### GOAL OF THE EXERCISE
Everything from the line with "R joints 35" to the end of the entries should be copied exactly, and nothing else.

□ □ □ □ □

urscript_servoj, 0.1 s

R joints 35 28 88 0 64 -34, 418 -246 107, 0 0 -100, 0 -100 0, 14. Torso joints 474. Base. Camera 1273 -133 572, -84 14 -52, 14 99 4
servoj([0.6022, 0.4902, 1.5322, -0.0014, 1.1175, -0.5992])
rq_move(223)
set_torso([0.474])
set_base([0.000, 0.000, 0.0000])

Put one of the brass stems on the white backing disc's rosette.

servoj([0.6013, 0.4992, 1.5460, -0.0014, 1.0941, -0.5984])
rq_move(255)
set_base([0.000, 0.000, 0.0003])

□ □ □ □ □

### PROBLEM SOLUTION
R joints 35 28 88 0 64 -34, 418 -246 107, 0 0 -100, 0 -100 0, 14. Torso joints 474. Base. Camera 1273 -133 572, -84 14 -52, 14 99 4
servoj([0.6022, 0.4902, 1.5322, -0.0014, 1.1175, -0.5992])
rq_move(223)
set_torso([0.474])
set_base([0.000, 0.000, 0.0000])

Put one of the brass stems on the white backing disc's rosette.

servoj([0.6013, 0.4992, 1.5460, -0.0014, 1.0941, -0.5984])
rq_move(255)
set_base([0.000, 0.000, 0.0003])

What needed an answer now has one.